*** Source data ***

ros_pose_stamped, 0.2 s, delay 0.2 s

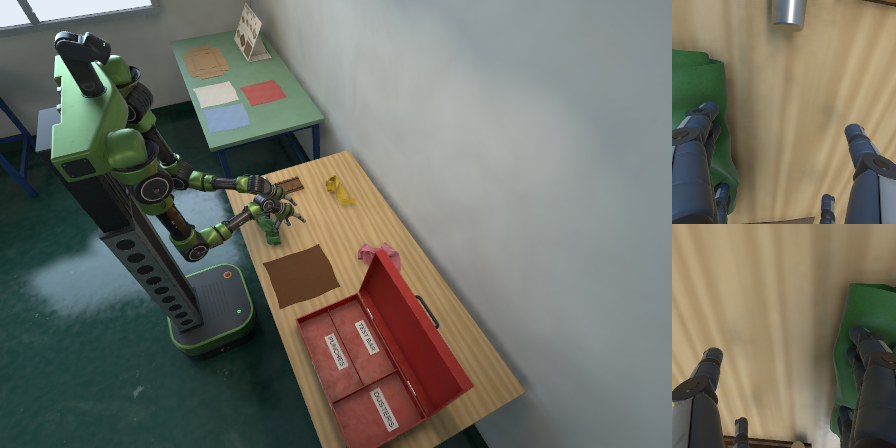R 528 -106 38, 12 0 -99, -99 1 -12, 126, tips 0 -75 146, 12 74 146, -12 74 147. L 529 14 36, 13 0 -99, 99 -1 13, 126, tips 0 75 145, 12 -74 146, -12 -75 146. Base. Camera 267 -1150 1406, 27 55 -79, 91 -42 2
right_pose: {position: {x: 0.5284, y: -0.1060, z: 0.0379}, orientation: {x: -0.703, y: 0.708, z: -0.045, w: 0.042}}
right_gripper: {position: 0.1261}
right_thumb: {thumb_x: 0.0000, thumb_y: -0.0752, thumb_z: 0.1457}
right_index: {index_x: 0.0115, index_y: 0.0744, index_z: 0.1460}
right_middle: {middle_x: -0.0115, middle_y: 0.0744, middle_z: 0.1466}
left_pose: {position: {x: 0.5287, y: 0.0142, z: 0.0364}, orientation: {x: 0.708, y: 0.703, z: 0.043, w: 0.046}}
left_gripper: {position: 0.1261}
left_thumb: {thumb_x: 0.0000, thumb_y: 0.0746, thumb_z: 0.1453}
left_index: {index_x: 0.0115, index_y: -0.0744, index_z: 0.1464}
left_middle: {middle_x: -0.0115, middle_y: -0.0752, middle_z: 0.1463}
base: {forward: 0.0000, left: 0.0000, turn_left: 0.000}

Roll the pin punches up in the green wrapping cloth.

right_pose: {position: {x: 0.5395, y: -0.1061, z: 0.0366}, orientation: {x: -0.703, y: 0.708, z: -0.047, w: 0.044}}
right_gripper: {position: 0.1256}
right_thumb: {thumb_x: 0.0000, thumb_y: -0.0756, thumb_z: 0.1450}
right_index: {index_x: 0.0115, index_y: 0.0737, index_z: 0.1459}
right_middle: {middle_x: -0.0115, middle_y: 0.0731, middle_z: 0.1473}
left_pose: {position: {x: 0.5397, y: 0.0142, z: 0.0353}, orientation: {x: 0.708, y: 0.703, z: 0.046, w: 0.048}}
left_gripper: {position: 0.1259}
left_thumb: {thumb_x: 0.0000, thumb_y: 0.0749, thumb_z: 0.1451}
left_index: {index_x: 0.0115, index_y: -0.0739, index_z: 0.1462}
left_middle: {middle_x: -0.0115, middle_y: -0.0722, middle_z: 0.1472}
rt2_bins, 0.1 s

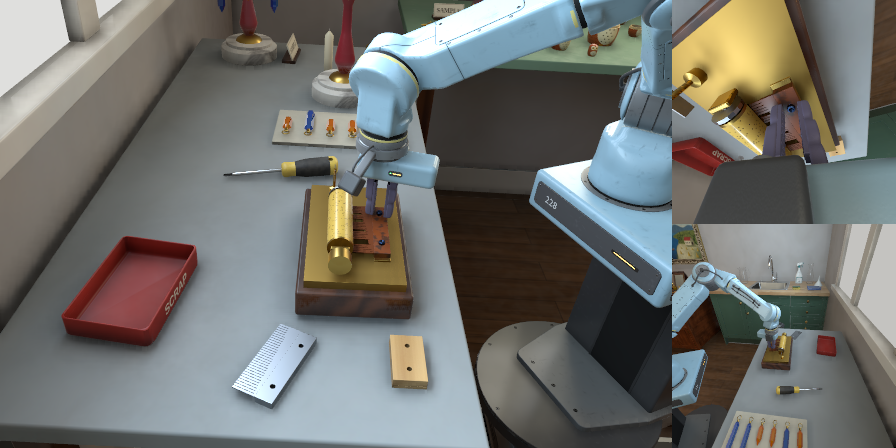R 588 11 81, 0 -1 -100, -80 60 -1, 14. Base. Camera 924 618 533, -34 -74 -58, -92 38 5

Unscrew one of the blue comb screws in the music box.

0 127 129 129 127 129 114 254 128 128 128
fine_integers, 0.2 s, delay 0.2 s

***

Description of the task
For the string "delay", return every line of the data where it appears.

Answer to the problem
ros_pose_stamped, 0.2 s, delay 0.2 s
fine_integers, 0.2 s, delay 0.2 s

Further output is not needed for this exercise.